One of the difficulties with this subject is that the ABS does not publish any explicit
data about the quality adjustments that it makes to prices or about the precise extent of
past and present practices in this respect. All that we know is that many years ago
quality adjustments were limited to obviously needed adjustments for quantitative
changes such as a change in the size of a tin of baked beans. Today the ABS seeks
information from many manufacturers and importers about quality improvements for
all kinds of products and converts that data into pricing reductions based partly on
obscure statistical techniques and partly on judgement.
However the few examples quoted above are sufficient to demonstrate how
discounting shelf prices for perceived quality changes to arrive at a pure price
movement means that a pension indexed by CPI cannot maintain purchasing power. It
might be argued that it maintains purchasing power in relation to products that were
available at an earlier period but rapid obsolescence and model changes which are a
feature of modern markets makes that an impossible proposition to sell to a pensioner
living in the real world.

1
J. Steven Landefeld and Bruce T. Grimm, A Note on the Impact of Hedonics and Computers on Real
GDP, Bureau of Economic Analysis, Survey of Current Business, December 2000. p. 20.

2
There are some aspects of the design of the PBLCI that might improve its relevance to
the indexation needs of pensioners and beneficiaries but these will be completely
swamped by the use of pure pricing and not shelf pricing. Appendix 1 to the ABS
paper provides an indication of how little the PBLCI is likely to vary from the CPI.

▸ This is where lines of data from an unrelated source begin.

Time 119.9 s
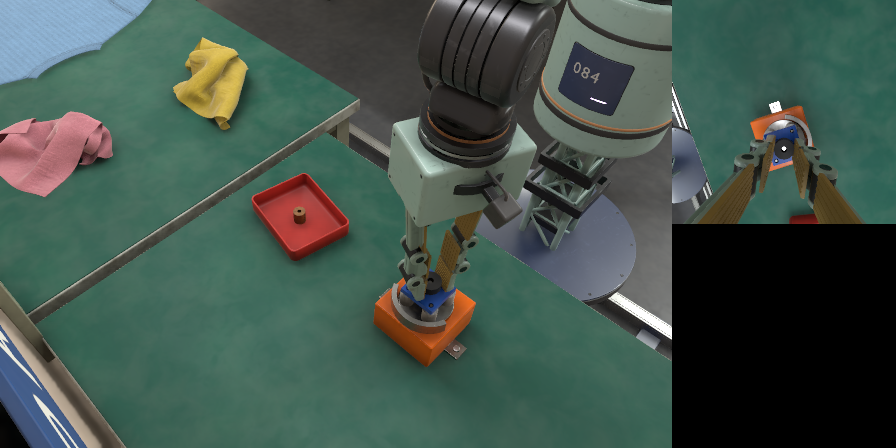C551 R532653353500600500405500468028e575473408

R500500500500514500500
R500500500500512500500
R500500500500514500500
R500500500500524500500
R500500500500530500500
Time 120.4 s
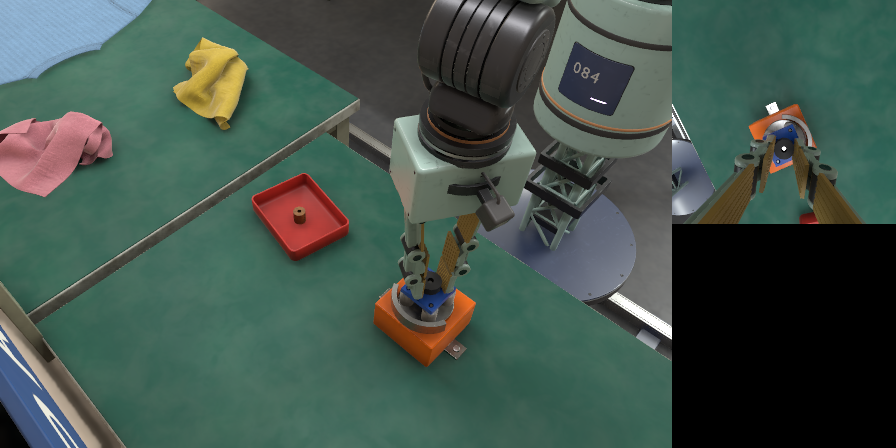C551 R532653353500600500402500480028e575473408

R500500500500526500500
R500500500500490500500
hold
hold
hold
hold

Moreover, there is the unpleasant possibility that the PBLCI will be used
mischievously by interests in the community seeking to drive down benefits to
pensioners and beneficiaries in the pursuit of other fiscal purposes. Today we see
many examples of how the unscrupulous seek to perpetuate what was once true but is
now patently false that CPI indexation maintains the real purchasing power of a
pension.
The PBLCI should be based simply on shelf prices. The ABS already collects data on
shelf prices as it has done for years and returning to past practice for the estimation of
the PBLCI should not be a difficulty for it. Failing that the interests of pensioners and
beneficiaries will be best served if the ABS terminates its development of the PBLCI
forthwith. The Government in the Budget provided $18.5m over four years to the
ABS to develop and maintain the PBLCI. Terminating that requirement now should
generate a saving of a significant part of that sum.